In dinosaurs, a tubercle is a general term for the scales seen in skin impressions. In duck-billed dinosaurs, for example, three main types of tubercles are defined: small tubercles with no definite arrangement (ground tubercles); larger, polygonal tubercles (pavement tubercles) up to 1 cm in diameter, which are grouped into clusters separated by ground tubercles; and limpet-shaped conical scutes.

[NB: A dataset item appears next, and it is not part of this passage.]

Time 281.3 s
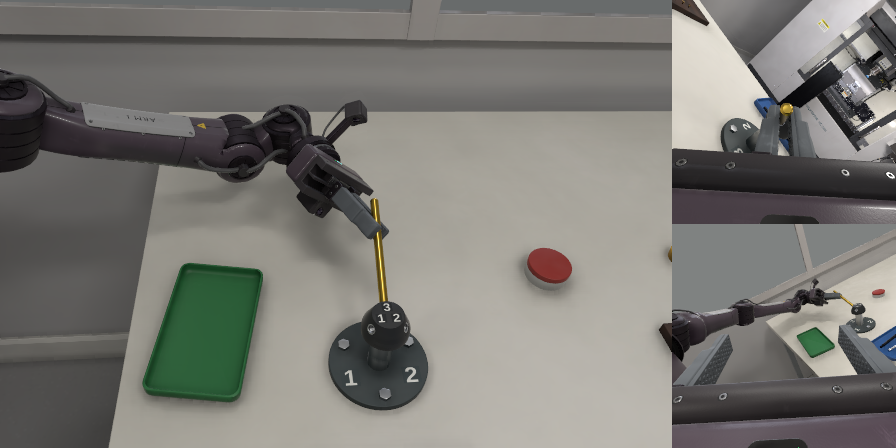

In fish, nuptial tubercles are formed on males for breeding. Nuptial pads on frogs also comprise keratinised tubercles.

==In humans==
Within the human body, there are numerous sites where tubercles develop. On bones, they are usually eminences used for muscle connections. Larger tubercles are also known as tuberosities.

===Mouth===
Tubercles are usually found behind the last molar in the upper jaw, covered by the gum. Surgery can be done to make tubercles less prominent.

===Bones===

In the human skeleton, a tubercle or tuberosity is a protrusion that serves as an attachment for skeletal muscles. The muscles attach by tendons, where the enthesis is the connective tissue between the tendon and bone. For example, the tibial tuberosity creates an attachment point for the ligamentum patellae, or patellar ligament.

===Lungs===

Tubercles are nodules that contain caseous necrosis, which form in the lungs as a result of an infection with Mycobacterium tuberculosis in the patients with tuberculosis. Granulomas form in the infected tissue and undergo necrosis in the centre. Tubercles are also known as tuberculous nodules, or tuberculomas. The affected parts develop lesions in the form of small nodules called tubercles, from which the disease gets its name.

===Ears===
Around the sixth week of gestation, six swellings of tissue, called the hillocks of His, (Note: Named after Wilhelm His Sr. who first described them in 1855.) arise around the area that will form the ear canal. These eventually coalesce to form the outer ear. Darwin's tubercle is a minor malformation of the junction of the fourth and fifth hillocks of His. It is found in a substantial minority of people and takes the form of a cartilaginous node or bump on the rim of their outer ear, which is thought to be the vestige of a joint that allowed the top part of the ancestral ear to swivel or flop down over the opening to the ear.

===Genitals===
The genital tubercle is a small bump that eventually develops into a penis or a clitoris on a human fetus.

===Brain===
The septotubercular tract can be found in the human, as well as in the sheep brain. It is found nearby the septohypothalamic tract. Its function to the brain is ambiguous at this point.

Also, the tuberculum sellae is found at the base of the skull, which holds the hypophysis.